Of course, tribalism is often determined by social background and governs most political interaction. Julian Assange is widely perceived as left-wing in Australia, but right-wing in the US, simply because he infuriated the Democratic Party in the US by releasing its embarrassing private emails before the 2016 election.
Members of the two warring tribes like to tell themselves stories to justify their positions: leftists advocate for “change” and “progress”, while those on the right apparently “conserve”.
So why, then, do conservatives support capitalism, the most intrinsically revolutionary economic system ever devised?
Meanwhile, the supposedly pro-change left has for decades fought globalisation to maintain national and indigenous cultures.
The “left” is also for bigger government (except in the US for issues relating to policing and illicit drug regulation).
Why were Jimmy Carter and Bill Clinton – Democrats allegedly in favour of bigger government – the most fiscally conservative presidents in half a century? Meanwhile, Ronald Reagan, a champion of limited government, increased US debt and deficits more than any other administration outside war time.
As for religion, for much of the 19th and 20th centuries, Christian socialism was the predominant combination; the somewhat bizarre relationship between faith and free-market ideology developing much later.
Private banking, once the enemy of left-wing parties everywhere for a multitude of philosophical reasons, is now far more comfortable with parties of the left. Democrats in the US get far more donations from Wall Street, while the Labor Party has been the best friend to Australia’s funds management industry.
Italy’s “far-right” Prime Minister, Giorgia Meloni, was recently attacked by mainstream media outlets for proposing a tax on bank super profits, something Ben Chifley (one of Australia’s most left-wing leaders) would have been proud of.
Cynicism about mandatory vaccination was more common among those who considered themselves left-wing until Covid-19, when it became a “right-wing issue” across much of the West.

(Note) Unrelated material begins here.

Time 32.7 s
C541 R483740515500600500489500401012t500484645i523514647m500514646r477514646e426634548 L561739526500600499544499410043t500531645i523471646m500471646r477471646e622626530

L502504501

Left-wing China, meanwhile, was one of the few nations not to mandate Covid vaccines. Maybe Xi Jinping is right-wing?
The left-right dichotomy serves two purposes. First, it enables many of us to feel righteous and principled – even though the vast bulk of political participants are really tribal lemmings without any real beliefs except, perhaps, for personal career advancement.
Second, it provides a simplistic framework to dismiss people we don’t like. Because the bulk of those in the media and academia now consider themselves “left-wing”, one almost never sees individuals described that way. By contrast, the pool of alleged “right-wingers” has exploded.

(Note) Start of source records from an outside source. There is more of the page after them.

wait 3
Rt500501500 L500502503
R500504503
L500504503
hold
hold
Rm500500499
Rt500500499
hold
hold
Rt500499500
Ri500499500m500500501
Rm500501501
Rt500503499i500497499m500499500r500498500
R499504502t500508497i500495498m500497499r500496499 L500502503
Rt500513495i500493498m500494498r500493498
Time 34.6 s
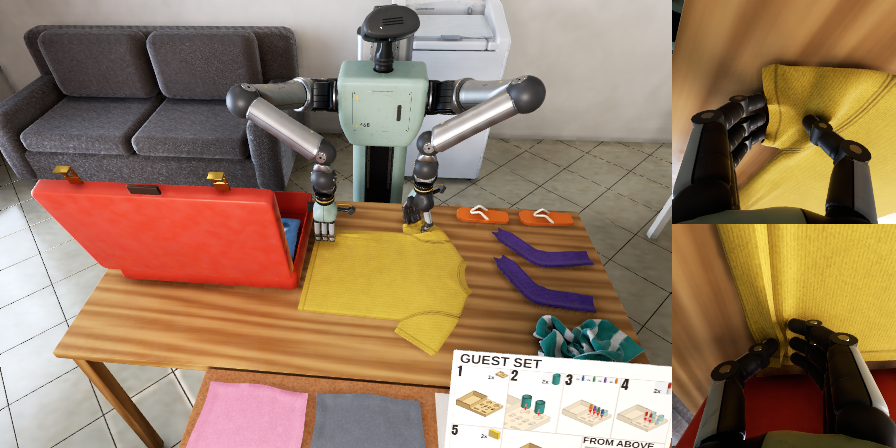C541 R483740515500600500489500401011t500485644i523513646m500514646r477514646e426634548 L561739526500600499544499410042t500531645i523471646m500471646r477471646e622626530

Elon Musk, who openly supported the Democrats, is now “right-wing” because he wasn’t enthusiastic about the war in Ukraine, which is currently a “left-wing” cause. The top US podcaster, Joe Rogan, who openly supported Bernie Sanders, is now regarded as “right-wing” because he questions compulsory Covid-19 vaccination.

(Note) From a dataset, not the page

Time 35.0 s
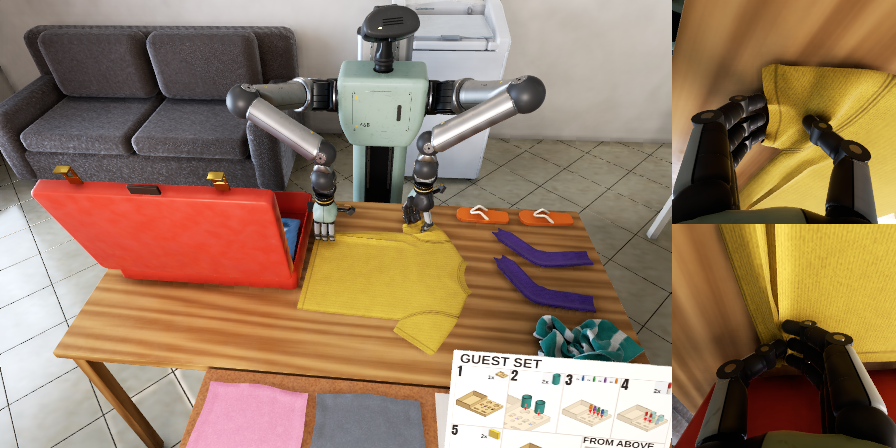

Germaine Greer has also been called “right-wing” for suggesting trans women aren’t real women. In a similar vein, a powerful essay by John Pilger, published last month about Western propaganda, could just as easily have been written by Tucker Carlson.
But Pilger remains firmly associated with the “left wing” because he’s in the “right” tribe, while Carlson is “right-wing” because he’s in the “wrong” tribe.
If the term “right-winger” has any meaning at all, it appears to be one that dissents from whatever official orthodoxy prevails at the time for any given policy.
Whatever, the terms are highly divisive and it’s time to move on from this meaningless division. Individuals have complex views and they should be treated on their merit.